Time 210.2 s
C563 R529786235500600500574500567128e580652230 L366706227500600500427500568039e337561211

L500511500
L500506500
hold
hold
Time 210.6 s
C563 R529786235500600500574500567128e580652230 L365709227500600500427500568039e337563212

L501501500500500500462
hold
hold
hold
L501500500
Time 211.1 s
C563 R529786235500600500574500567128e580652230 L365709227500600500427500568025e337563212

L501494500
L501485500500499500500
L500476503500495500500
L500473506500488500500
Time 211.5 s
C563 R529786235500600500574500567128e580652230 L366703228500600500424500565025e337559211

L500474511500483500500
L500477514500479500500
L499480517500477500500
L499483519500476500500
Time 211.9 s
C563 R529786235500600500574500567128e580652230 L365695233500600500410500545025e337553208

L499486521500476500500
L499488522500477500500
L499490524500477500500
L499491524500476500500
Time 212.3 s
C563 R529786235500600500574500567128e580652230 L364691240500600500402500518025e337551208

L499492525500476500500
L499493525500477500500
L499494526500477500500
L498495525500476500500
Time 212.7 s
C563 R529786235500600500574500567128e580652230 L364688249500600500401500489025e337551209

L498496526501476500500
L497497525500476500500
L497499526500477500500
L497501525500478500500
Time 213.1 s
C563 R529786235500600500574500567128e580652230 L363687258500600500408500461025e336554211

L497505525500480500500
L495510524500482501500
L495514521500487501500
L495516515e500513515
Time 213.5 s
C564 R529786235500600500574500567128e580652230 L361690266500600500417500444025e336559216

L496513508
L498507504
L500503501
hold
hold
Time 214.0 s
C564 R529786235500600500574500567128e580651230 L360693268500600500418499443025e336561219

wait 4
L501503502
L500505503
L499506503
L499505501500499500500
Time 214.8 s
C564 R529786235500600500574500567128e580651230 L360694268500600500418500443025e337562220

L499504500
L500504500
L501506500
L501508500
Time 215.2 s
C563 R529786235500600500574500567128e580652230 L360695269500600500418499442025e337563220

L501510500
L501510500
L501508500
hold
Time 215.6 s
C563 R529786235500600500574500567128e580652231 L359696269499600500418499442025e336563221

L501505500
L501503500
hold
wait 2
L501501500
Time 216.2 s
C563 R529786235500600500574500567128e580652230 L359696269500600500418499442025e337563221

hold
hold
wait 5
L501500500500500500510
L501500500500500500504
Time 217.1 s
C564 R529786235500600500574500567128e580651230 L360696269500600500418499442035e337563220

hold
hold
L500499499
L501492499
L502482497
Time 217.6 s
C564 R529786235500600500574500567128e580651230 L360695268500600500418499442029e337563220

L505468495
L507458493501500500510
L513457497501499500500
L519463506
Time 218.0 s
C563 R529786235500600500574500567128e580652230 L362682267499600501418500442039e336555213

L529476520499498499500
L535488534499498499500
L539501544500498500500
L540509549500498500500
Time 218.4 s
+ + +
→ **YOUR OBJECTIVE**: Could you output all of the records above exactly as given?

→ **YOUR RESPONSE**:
Time 210.2 s
C563 R529786235500600500574500567128e580652230 L366706227500600500427500568039e337561211

L500511500
L500506500
hold
hold
Time 210.6 s
C563 R529786235500600500574500567128e580652230 L365709227500600500427500568039e337563212

L501501500500500500462
hold
hold
hold
L501500500
Time 211.1 s
C563 R529786235500600500574500567128e580652230 L365709227500600500427500568025e337563212

L501494500
L501485500500499500500
L500476503500495500500
L500473506500488500500
Time 211.5 s
C563 R529786235500600500574500567128e580652230 L366703228500600500424500565025e337559211

L500474511500483500500
L500477514500479500500
L499480517500477500500
L499483519500476500500
Time 211.9 s
C563 R529786235500600500574500567128e580652230 L365695233500600500410500545025e337553208

L499486521500476500500
L499488522500477500500
L499490524500477500500
L499491524500476500500
Time 212.3 s
C563 R529786235500600500574500567128e580652230 L364691240500600500402500518025e337551208

L499492525500476500500
L499493525500477500500
L499494526500477500500
L498495525500476500500
Time 212.7 s
C563 R529786235500600500574500567128e580652230 L364688249500600500401500489025e337551209

L498496526501476500500
L497497525500476500500
L497499526500477500500
L497501525500478500500
Time 213.1 s
C563 R529786235500600500574500567128e580652230 L363687258500600500408500461025e336554211

L497505525500480500500
L495510524500482501500
L495514521500487501500
L495516515e500513515
Time 213.5 s
C564 R529786235500600500574500567128e580652230 L361690266500600500417500444025e336559216

L496513508
L498507504
L500503501
hold
hold
Time 214.0 s
C564 R529786235500600500574500567128e580651230 L360693268500600500418499443025e336561219

wait 4
L501503502
L500505503
L499506503
L499505501500499500500
Time 214.8 s
C564 R529786235500600500574500567128e580651230 L360694268500600500418500443025e337562220

L499504500
L500504500
L501506500
L501508500
Time 215.2 s
C563 R529786235500600500574500567128e580652230 L360695269500600500418499442025e337563220

L501510500
L501510500
L501508500
hold
Time 215.6 s
C563 R529786235500600500574500567128e580652231 L359696269499600500418499442025e336563221

L501505500
L501503500
hold
wait 2
L501501500
Time 216.2 s
C563 R529786235500600500574500567128e580652230 L359696269500600500418499442025e337563221

hold
hold
wait 5
L501500500500500500510
L501500500500500500504
Time 217.1 s
C564 R529786235500600500574500567128e580651230 L360696269500600500418499442035e337563220

hold
hold
L500499499
L501492499
L502482497
Time 217.6 s
C564 R529786235500600500574500567128e580651230 L360695268500600500418499442029e337563220

L505468495
L507458493501500500510
L513457497501499500500
L519463506
Time 218.0 s
C563 R529786235500600500574500567128e580652230 L362682267499600501418500442039e336555213

L529476520499498499500
L535488534499498499500
L539501544500498500500
L540509549500498500500
Time 218.4 s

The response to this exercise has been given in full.